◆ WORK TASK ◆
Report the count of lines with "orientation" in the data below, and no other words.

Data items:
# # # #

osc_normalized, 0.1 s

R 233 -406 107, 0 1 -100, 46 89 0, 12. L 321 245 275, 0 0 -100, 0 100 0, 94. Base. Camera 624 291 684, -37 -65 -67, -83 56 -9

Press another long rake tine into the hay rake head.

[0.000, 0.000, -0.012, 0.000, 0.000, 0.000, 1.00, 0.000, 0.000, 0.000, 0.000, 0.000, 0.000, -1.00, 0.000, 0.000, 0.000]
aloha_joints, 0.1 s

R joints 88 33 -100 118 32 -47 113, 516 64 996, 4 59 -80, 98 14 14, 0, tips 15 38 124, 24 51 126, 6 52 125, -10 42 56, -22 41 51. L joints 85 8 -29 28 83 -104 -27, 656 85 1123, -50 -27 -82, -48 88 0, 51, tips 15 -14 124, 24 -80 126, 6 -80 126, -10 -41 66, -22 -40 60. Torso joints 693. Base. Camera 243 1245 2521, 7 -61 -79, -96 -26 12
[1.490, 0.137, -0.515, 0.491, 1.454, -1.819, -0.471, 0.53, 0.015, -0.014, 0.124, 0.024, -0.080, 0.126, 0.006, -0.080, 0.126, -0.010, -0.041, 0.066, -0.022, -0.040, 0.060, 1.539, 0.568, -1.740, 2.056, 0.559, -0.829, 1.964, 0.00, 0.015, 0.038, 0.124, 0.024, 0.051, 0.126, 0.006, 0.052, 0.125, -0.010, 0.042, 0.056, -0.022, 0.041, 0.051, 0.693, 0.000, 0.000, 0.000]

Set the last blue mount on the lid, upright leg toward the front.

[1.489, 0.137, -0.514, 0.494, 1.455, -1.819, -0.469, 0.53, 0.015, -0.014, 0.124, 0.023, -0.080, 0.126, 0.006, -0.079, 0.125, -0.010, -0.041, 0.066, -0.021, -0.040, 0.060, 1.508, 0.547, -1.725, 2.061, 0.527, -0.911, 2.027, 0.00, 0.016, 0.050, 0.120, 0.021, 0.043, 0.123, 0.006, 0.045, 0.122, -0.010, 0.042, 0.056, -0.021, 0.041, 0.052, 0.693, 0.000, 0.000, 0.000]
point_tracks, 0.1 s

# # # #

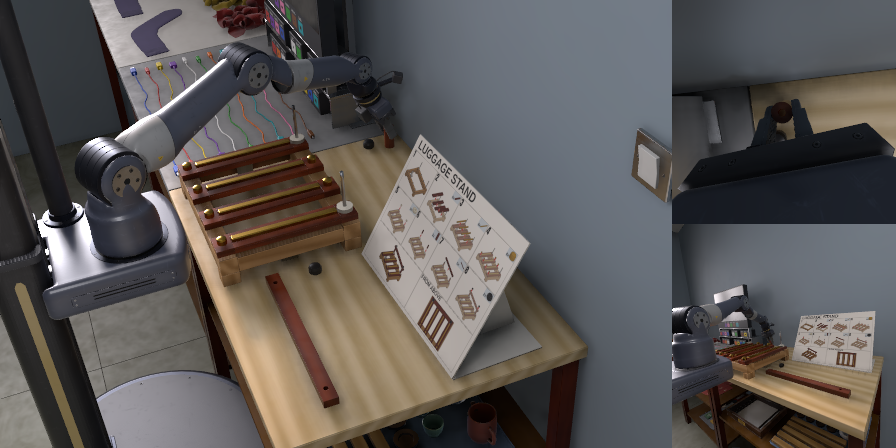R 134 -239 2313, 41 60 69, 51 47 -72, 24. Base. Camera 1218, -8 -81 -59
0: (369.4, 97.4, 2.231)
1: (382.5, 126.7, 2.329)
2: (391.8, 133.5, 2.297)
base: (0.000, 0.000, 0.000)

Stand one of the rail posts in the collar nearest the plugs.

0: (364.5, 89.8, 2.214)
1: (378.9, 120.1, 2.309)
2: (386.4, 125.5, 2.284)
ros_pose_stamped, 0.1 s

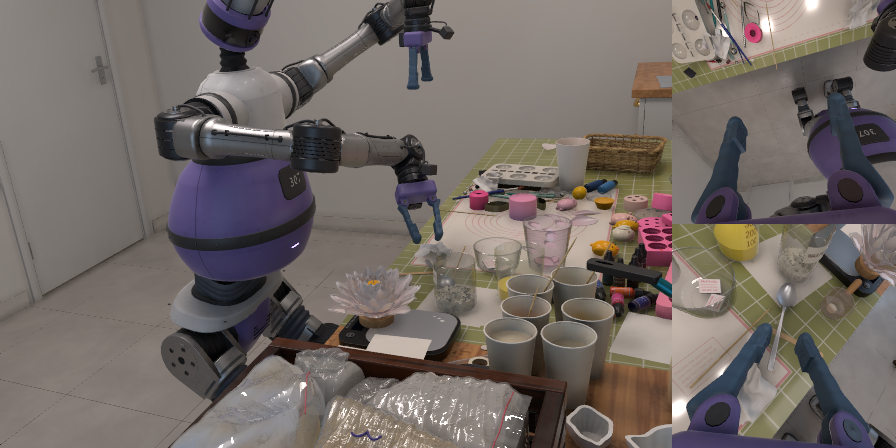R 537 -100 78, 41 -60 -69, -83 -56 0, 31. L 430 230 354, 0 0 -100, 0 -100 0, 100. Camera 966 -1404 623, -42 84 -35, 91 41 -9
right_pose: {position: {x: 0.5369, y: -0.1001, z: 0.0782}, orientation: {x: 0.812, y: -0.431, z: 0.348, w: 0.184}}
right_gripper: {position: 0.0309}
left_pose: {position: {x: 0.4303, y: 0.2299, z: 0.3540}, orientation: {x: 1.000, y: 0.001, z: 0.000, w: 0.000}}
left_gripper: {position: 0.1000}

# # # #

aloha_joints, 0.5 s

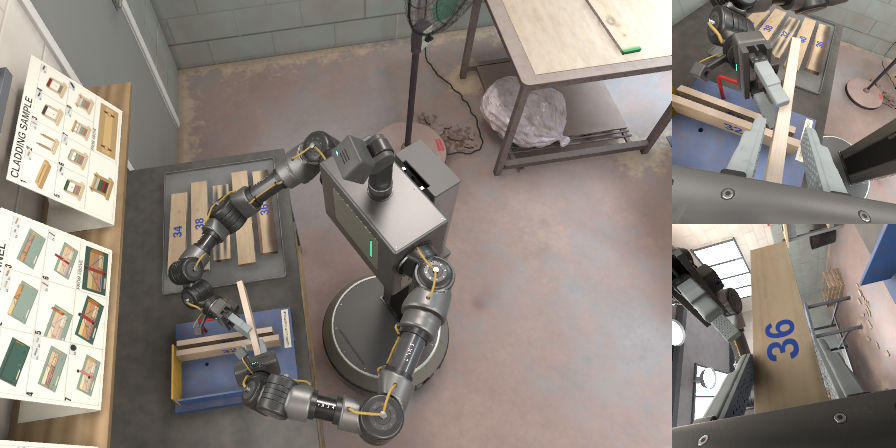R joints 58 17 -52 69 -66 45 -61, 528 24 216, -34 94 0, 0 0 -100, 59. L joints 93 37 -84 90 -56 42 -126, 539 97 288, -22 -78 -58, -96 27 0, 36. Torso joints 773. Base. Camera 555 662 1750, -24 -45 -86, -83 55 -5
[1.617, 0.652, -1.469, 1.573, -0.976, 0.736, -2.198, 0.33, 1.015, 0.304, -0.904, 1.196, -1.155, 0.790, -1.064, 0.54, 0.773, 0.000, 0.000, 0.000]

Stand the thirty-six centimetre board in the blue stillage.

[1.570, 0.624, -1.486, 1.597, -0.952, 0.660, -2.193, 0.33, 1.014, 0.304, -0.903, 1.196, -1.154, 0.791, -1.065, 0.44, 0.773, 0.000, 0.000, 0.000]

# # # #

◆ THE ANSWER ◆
2